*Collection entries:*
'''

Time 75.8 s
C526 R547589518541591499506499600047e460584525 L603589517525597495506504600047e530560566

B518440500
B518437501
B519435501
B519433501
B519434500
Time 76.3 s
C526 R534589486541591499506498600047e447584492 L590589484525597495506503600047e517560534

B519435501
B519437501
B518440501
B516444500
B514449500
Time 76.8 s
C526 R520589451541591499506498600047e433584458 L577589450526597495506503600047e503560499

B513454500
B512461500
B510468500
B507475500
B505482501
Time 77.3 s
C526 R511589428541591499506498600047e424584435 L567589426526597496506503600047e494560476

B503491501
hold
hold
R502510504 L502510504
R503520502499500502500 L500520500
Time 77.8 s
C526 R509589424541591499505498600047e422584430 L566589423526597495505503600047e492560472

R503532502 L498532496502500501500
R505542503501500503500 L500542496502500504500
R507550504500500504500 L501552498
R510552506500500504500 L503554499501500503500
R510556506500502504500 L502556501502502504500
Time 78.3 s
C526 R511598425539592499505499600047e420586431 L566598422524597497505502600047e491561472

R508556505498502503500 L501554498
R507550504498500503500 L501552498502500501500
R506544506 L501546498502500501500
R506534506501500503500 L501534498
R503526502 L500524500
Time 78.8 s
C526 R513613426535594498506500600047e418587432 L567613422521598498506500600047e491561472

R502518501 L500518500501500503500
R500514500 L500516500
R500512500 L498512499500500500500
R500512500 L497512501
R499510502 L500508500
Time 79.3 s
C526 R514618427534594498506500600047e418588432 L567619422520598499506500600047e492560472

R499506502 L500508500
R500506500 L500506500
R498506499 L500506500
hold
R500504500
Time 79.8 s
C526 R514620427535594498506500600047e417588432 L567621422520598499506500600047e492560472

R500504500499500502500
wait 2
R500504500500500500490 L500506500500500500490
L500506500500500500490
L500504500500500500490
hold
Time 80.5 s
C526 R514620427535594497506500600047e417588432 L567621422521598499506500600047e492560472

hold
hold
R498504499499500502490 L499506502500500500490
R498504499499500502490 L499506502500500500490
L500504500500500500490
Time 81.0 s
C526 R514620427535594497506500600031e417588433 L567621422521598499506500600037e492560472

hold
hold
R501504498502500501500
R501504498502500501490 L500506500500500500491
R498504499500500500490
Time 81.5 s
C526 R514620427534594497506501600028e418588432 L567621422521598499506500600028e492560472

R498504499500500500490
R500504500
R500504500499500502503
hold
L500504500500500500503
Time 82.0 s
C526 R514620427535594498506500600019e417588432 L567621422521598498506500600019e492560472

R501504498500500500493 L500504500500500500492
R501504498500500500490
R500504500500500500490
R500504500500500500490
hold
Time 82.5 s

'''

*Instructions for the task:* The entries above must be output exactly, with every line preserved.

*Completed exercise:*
Time 75.8 s
C526 R547589518541591499506499600047e460584525 L603589517525597495506504600047e530560566

B518440500
B518437501
B519435501
B519433501
B519434500
Time 76.3 s
C526 R534589486541591499506498600047e447584492 L590589484525597495506503600047e517560534

B519435501
B519437501
B518440501
B516444500
B514449500
Time 76.8 s
C526 R520589451541591499506498600047e433584458 L577589450526597495506503600047e503560499

B513454500
B512461500
B510468500
B507475500
B505482501
Time 77.3 s
C526 R511589428541591499506498600047e424584435 L567589426526597496506503600047e494560476

B503491501
hold
hold
R502510504 L502510504
R503520502499500502500 L500520500
Time 77.8 s
C526 R509589424541591499505498600047e422584430 L566589423526597495505503600047e492560472

R503532502 L498532496502500501500
R505542503501500503500 L500542496502500504500
R507550504500500504500 L501552498
R510552506500500504500 L503554499501500503500
R510556506500502504500 L502556501502502504500
Time 78.3 s
C526 R511598425539592499505499600047e420586431 L566598422524597497505502600047e491561472

R508556505498502503500 L501554498
R507550504498500503500 L501552498502500501500
R506544506 L501546498502500501500
R506534506501500503500 L501534498
R503526502 L500524500
Time 78.8 s
C526 R513613426535594498506500600047e418587432 L567613422521598498506500600047e491561472

R502518501 L500518500501500503500
R500514500 L500516500
R500512500 L498512499500500500500
R500512500 L497512501
R499510502 L500508500
Time 79.3 s
C526 R514618427534594498506500600047e418588432 L567619422520598499506500600047e492560472

R499506502 L500508500
R500506500 L500506500
R498506499 L500506500
hold
R500504500
Time 79.8 s
C526 R514620427535594498506500600047e417588432 L567621422520598499506500600047e492560472

R500504500499500502500
wait 2
R500504500500500500490 L500506500500500500490
L500506500500500500490
L500504500500500500490
hold
Time 80.5 s
C526 R514620427535594497506500600047e417588432 L567621422521598499506500600047e492560472

hold
hold
R498504499499500502490 L499506502500500500490
R498504499499500502490 L499506502500500500490
L500504500500500500490
Time 81.0 s
C526 R514620427535594497506500600031e417588433 L567621422521598499506500600037e492560472

hold
hold
R501504498502500501500
R501504498502500501490 L500506500500500500491
R498504499500500500490
Time 81.5 s
C526 R514620427534594497506501600028e418588432 L567621422521598499506500600028e492560472

R498504499500500500490
R500504500
R500504500499500502503
hold
L500504500500500500503
Time 82.0 s
C526 R514620427535594498506500600019e417588432 L567621422521598498506500600019e492560472

R501504498500500500493 L500504500500500500492
R501504498500500500490
R500504500500500500490
R500504500500500500490
hold
Time 82.5 s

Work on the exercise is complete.